I suspect you are observing the CUDA not decode utilization.
VideoReader.grab()
does not work in the same way on the GPU. It is exactly the same as nextFrame()
except it doen’t return anything so the processing utilization is the same. Therefore you should avoid any logic like the below and use nextFrame()
instead.
for i in range(int((count1 + 1) * cap_fps / fps) - int(count1 * cap_fps / fps)):
if cap.get(cv2.CAP_PROP_POS_MSEC)[1] >= (count1 + 1) * 1000 - 18:
break
ret = cap.grab()
I’m not sure what hardware you are using but to fully saturate the decoder you may need to increase the number of decode surfaces. Try
params = cv2.cudacodec.VideoReaderInitParams()
params.minNumDecodeSurfaces=10
cap = cv2.cudacodec.createVideoReader(video_path, params=params)
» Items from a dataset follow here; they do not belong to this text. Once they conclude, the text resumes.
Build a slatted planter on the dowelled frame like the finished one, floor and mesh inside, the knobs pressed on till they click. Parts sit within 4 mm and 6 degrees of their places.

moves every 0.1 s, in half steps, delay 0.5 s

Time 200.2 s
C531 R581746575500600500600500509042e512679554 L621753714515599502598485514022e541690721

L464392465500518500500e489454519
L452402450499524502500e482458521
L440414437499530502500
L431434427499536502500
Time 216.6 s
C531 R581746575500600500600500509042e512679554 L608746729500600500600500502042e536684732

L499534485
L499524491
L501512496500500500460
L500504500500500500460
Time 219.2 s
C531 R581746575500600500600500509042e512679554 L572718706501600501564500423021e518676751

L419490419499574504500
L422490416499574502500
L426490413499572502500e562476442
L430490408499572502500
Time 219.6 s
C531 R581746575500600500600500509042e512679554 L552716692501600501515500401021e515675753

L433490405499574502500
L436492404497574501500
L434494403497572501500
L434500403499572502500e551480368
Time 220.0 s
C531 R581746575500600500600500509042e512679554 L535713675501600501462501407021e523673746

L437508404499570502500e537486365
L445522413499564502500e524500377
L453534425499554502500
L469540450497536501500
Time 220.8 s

The ideal number of surfaces depends on the workload and GPU and will require more memory on the GPU, see the below taken from the Nvidia Video Codec SDK docs
The following steps should be followed for optimizing video memory usage:
- Make
CUVIDDECODECREATEINFO::ulNumDecodeSurfaces = CUVIDEOFORMAT:: min_num_decode_surfaces
. This will ensure that the underlying driver allocates minimum number of decode surfaces to correctly decode the sequence. In case there is reduction in decoder performance, clients can slightly increaseCUVIDDECODECREATEINFO::ulNumDecodeSurfaces
. It is therefore recommended to choose the optimal value ofCUVIDDECODECREATEINFO::ulNumDecodeSurfaces
to ensure right balance between decoder throughput and memory consumption.CUVIDDECODECREATEINFO::ulNumOutputSurfaces
should be decided optimally after due experimentation for balancing decoder throughput and memory consumption.